Elle l’entendait grogner et souffler bruyamment, ses coups de reins devenaient plus lents, plus amples, plus profonds, un autre son, sifflant et aigu, étouffé, parvenait à ses oreilles sans qu’elle comprît tout de suite que c’était elle. Elle encerclait ses épaules de ses bras, le dos rond et tendu, tremblant comme une feuille dans la bourrasque. Puis les dernières saccades survinrent, laissant la place au calme, à l’épuisement, à un silence qui n’en était pas vraiment un, déchiré de souffles courts et rauques. Ses membres se détendirent, elle défit ses bras et ouvrit les yeux. Penché vers elle, il la regardait avec un air béat et repu. Elle fut soudain prise d’un fou rire inextinguible, nerveux, incontrôlable qui lui noua le ventre et lui amena les larmes aux yeux. Lorsqu’enfin il se dissipa, elle se sentit vidée, et comblée, et tant d’autres choses encore sans en avoir les mots. Elle ne les chercha pas, attrapa un bras dont elle se couvrit comme d’une couverture et, pelotonnée contre son torse chaud et embué, s’endormit doucement en ronronnant un tout petit ‘’bonne nuit’’.
Le matin la cueillit d’une caresse ensoleillée à travers ses paupières, elle était enroulée dans son duvet, seule. Elle releva la tête et vit le dos nu de Rémi qui, à contre jour, s’activait sur le plan de travail. Elle l’observa en silence jusqu’à ce qu’il se tournât enfin et approchât en souriant, un bol à la main.

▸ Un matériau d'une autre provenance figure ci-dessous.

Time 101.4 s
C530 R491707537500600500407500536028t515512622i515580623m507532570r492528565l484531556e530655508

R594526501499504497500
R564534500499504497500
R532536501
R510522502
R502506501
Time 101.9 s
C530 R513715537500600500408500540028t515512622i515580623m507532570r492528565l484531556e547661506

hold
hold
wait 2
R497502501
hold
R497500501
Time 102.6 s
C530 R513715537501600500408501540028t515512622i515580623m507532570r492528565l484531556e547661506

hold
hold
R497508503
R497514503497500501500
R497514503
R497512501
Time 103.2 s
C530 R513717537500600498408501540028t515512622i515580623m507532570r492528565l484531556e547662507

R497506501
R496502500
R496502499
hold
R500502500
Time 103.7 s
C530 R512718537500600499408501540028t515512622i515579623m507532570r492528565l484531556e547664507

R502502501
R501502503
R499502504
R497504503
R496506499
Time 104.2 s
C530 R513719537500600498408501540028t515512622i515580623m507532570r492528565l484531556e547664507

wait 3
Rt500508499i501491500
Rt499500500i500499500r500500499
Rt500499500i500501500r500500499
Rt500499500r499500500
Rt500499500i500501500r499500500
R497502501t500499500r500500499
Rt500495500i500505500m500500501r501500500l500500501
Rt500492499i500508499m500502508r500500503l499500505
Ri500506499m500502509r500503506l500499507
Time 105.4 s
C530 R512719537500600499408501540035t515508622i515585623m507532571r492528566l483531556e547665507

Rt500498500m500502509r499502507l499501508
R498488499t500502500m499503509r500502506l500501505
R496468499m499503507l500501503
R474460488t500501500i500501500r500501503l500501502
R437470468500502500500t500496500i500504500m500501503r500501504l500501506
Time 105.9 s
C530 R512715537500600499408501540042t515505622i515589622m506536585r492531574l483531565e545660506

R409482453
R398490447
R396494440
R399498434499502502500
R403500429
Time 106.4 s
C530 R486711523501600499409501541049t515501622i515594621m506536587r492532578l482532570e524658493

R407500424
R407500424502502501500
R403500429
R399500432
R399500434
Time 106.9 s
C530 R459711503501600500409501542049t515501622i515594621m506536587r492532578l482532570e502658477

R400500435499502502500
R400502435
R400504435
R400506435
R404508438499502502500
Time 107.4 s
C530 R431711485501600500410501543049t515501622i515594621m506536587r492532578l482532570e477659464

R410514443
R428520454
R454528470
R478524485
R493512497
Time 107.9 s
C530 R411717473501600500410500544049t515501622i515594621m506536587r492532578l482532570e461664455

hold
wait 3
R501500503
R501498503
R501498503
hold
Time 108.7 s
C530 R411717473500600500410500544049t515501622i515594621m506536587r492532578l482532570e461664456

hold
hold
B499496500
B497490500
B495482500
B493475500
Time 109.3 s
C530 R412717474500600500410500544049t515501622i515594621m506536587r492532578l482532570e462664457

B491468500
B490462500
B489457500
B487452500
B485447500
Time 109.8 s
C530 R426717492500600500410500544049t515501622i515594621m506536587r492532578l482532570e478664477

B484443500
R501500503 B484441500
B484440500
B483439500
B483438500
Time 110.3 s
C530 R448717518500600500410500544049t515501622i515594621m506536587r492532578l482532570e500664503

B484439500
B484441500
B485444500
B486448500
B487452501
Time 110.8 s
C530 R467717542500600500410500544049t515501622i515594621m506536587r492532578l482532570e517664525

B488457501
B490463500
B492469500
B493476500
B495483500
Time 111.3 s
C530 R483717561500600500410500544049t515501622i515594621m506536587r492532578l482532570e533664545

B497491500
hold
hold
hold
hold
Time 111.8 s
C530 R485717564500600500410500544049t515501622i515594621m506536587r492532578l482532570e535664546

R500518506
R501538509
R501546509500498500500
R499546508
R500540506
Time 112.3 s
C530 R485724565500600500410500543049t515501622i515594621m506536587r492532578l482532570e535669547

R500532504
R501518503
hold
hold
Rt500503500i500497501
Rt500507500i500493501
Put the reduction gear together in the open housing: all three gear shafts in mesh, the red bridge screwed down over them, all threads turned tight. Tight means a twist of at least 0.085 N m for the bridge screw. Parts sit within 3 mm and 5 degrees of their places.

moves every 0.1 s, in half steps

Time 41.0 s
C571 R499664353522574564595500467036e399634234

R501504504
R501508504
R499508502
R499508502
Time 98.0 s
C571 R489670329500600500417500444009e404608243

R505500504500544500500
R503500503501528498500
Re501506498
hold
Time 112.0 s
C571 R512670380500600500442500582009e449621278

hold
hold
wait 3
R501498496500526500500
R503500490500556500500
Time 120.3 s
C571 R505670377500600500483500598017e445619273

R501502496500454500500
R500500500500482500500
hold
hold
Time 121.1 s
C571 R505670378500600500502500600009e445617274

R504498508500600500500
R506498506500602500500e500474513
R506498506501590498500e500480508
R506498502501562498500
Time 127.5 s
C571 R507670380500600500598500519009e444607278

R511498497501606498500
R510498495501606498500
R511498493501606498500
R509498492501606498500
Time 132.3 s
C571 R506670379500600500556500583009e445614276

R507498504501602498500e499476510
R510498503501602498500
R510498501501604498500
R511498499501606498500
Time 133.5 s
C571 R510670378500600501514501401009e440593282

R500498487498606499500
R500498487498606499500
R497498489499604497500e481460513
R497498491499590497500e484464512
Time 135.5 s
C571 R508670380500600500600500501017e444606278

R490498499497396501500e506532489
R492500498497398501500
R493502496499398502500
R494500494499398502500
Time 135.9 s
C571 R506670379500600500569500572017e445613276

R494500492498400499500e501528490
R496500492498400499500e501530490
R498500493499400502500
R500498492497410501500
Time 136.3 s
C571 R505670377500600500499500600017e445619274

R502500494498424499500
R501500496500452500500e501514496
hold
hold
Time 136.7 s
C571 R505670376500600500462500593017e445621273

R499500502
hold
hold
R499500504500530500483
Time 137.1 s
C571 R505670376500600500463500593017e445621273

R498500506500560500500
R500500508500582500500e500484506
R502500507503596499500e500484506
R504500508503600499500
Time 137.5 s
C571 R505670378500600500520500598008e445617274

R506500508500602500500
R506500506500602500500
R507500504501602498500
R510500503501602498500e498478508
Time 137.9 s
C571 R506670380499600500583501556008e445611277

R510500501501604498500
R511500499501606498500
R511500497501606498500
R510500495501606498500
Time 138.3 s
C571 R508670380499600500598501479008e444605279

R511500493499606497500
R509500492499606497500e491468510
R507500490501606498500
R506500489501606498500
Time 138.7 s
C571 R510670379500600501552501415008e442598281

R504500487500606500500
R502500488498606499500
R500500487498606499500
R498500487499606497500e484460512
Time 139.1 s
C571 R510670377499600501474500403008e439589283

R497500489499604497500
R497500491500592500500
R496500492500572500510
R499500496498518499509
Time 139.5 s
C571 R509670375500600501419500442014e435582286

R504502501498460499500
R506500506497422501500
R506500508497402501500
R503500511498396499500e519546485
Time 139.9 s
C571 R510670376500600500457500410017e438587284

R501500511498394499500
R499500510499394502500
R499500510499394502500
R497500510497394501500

– Salut l’endormie, tu as faim ?
Elle picora des tranches de pommes et des amandes tandis qu’il lui apportait un peu d’eau.
– Quelle heure est-il ? demanda-t-elle, entre deux gorgées.
– Plus de dix heures, tu avais l’air bien épuisée, se moqua-t-il.
– Merde, déjà ? On va pas avoir le temps de monter au Baconnet, fais chier…
– Ce sera pour une autre fois, et puis il y a un avantage…
Elle regarda son sourire mutin et l’éclat dans ses yeux, voyant clair dans son petit jeu.
– Ha oui ?
– Vu qu’on ne va pas jusque là bas, on a toute la matinée de libre pour d’autres activités…
– Hmmmm, fit-elle mine de réfléchir en s’étirant, avant de se redresser face à lui, malicieuse, ça peut-être une idée, en effet...
Et elle l’attira pour un premier baiser.